10am, 20 September at the Abbey of St Editha in Polesworth, a bit further up the Coventry Canal. Small choir to sing the hymns and parts of the service. In response to the parable of the labourers in the vineyard, Fr Vincent pointed out that those found at 3pm and 5pm could have been those who through infirmity or leading chaotic lives were unable to work for longer. Cf those we see in foodbanks today. All are valued in the Kingdom.
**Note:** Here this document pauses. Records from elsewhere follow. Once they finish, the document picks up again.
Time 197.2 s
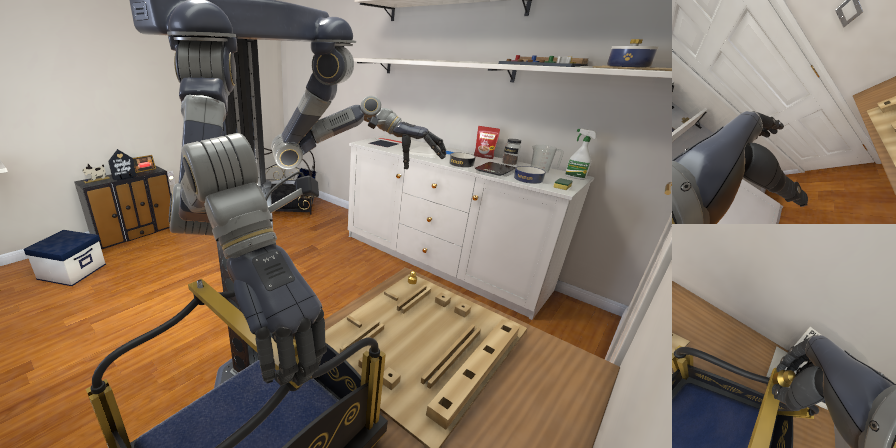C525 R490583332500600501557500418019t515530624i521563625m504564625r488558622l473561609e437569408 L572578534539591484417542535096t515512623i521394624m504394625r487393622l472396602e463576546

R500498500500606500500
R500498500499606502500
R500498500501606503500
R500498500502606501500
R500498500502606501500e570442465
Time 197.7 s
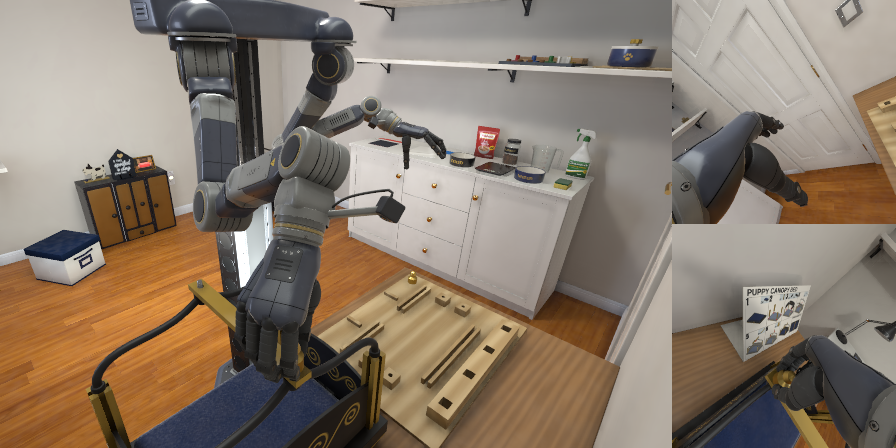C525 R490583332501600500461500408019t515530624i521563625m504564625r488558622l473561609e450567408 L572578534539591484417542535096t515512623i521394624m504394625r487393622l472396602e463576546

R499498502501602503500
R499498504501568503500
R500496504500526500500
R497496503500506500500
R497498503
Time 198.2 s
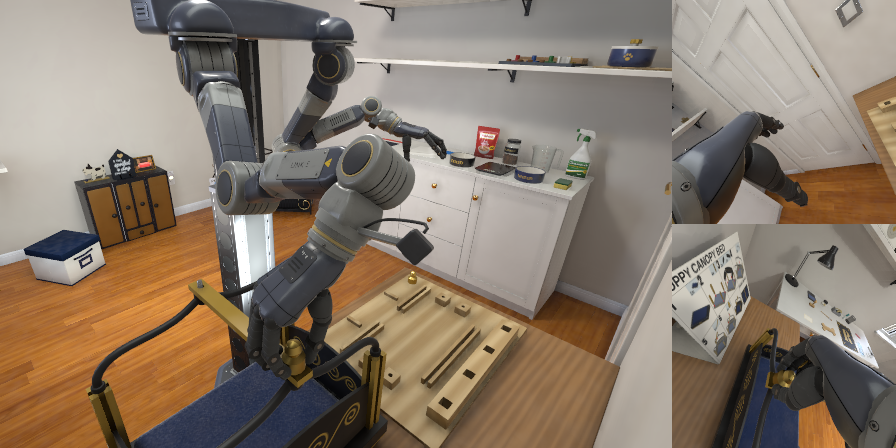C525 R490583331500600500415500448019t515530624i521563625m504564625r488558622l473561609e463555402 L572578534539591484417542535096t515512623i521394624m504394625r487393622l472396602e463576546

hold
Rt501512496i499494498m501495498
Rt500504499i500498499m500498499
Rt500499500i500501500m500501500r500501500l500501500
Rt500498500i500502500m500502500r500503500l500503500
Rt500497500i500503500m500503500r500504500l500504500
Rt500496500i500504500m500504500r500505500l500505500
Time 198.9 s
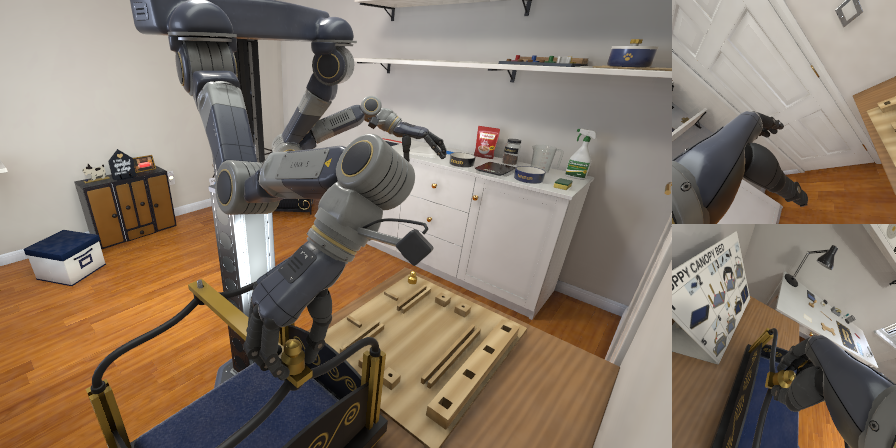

18 October – St Edward the Confessor, Leek, on the Caldon Canal. 700 years since its foundation in 1320. A site from which a double sunset may be observed: around the summer solstice the sun sets behind a nearby hill then reappears further down before setting again at the horizon. (Not seen today because trees have grown). Christianisation of an earlier pagan site? 10am Holy Communion with Bishop of Lichfield preaching. He took as his theme the emblem of the church, the Martlett. They are very small and delicate. They have great vision. They have no feet, so are always on a pilgrimage.
25 October – St Stephen’s Congleton, on the Macclesfield Canal. Vicar Ian Enticott new this week. A friendly service. Joan Proctor, in a newly knitted NHS rainbow sweater showed us how to sign to the chorus of the first hymn. Small socially distanced ladies choir sang the verse, Joan following the words on her hands. Ian had found a translation of 1 Thessalonians which had… ‘nor did we put on a mask to cover up greed’. We had a well organised sermon on Matthew 22 vv34-40, my notes say that it ‘finished when it should’! The Message is the Gospel, the Motive is for love and the Method is shared lives, so the person is the message.
1 November – The congregation of St James Buxworth, at the end of the Peak Forest Canal, were in a bit of a state because someone at the PCC meeting had then been told to isolate, so the whole PCC would also have to isolate. No vicar or churchwardens! Finally, Janet arrived to take the service. Revelation 7 and the Beatitudes from Matthew 5 for All Saints. She had a well prepared sermon: (Blessed are) those who are weak and feeble and have realised they can’t do it on their own. Meekness – being angry about the right things and not about the wrong things. Mourning is a privilege because you have loved and been loved.